Вот я сижу. Приемные часы. На коленях покоится тонкая папка для бумаг, застегнутая резиновым ремнем. Внутри нее начисто отпечатанные, каждая в собственной бумажной обложке, пять семестровых работ, продукция моей рабочей недели. «Романы Кафки». «Шоу как трагик». «Концепция искусственности первоначального утверждения». «Одиссей как символ общества». «Трагедии Эсхила и Аристофана». Старое академическое дерьмо, подтвержденное в своей безнадежной дерьмовости радостным желанием молодых умников позволить проделать за них всю работу старому выпускнику.

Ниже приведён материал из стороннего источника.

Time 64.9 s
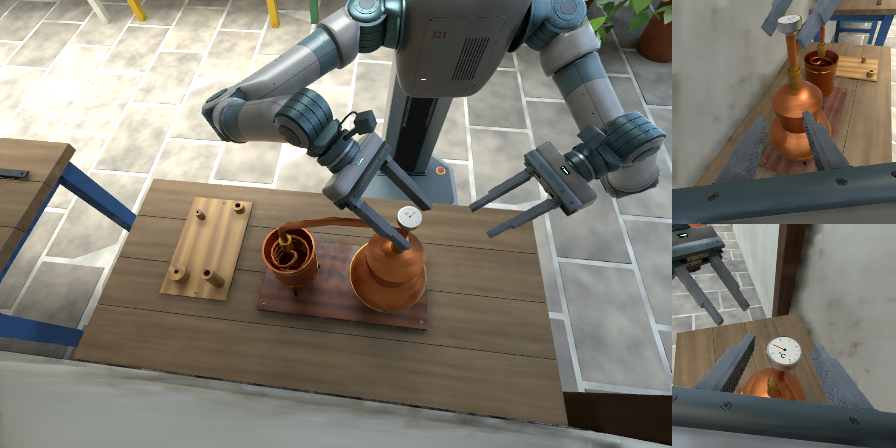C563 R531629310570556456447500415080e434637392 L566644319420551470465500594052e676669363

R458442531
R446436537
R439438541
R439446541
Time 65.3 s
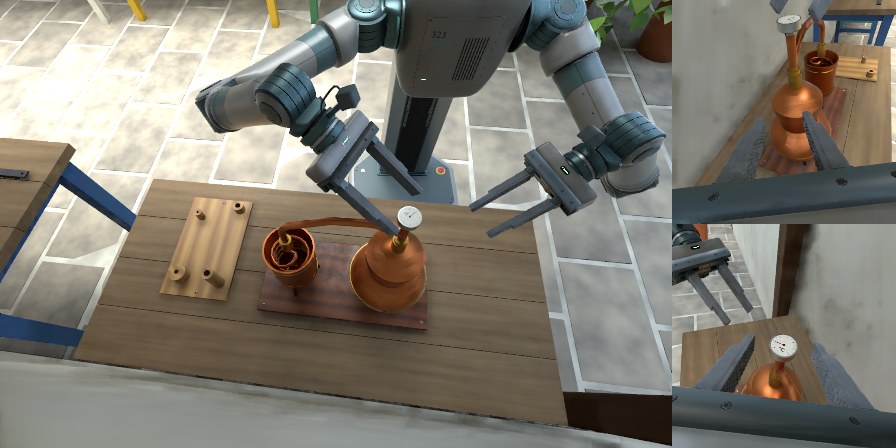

Сегодня наступил день доставки товара и, может быть, получения новых заказов. Без пяти одиннадцать. Скоро придут мои клиенты. Тем временем я сканировал проходящих мимо. Спешащие студенты с кучей книг. Развевающиеся на ветру волосы, спортивная осанка. Они все кажутся мне пугающе юными, даже бородатые. Особенно бородатые. Осознаете ли вы, что с каждым годом в мире появляется все больше и больше молодых людей? Их число все растет, в то время как старики откатываются на другой конец кривой, и я стремлюсь к могиле. Сегодня даже преподаватели кажутся мне молодыми. Люди, имеющие степень доктора, могут быть на пятнадцать лет моложе меня. Разве это не убийственная мысль? Представьте малыша, рожденного в 1950 году, который сейчас уже доктор. А в том 1950-м я брился три раза в неделю и мастурбировал по средам и субботам. Я был здоровым подростком пяти футов девяти дюймов роста с амбициями, мечтами и знаниями, я был уже личностью.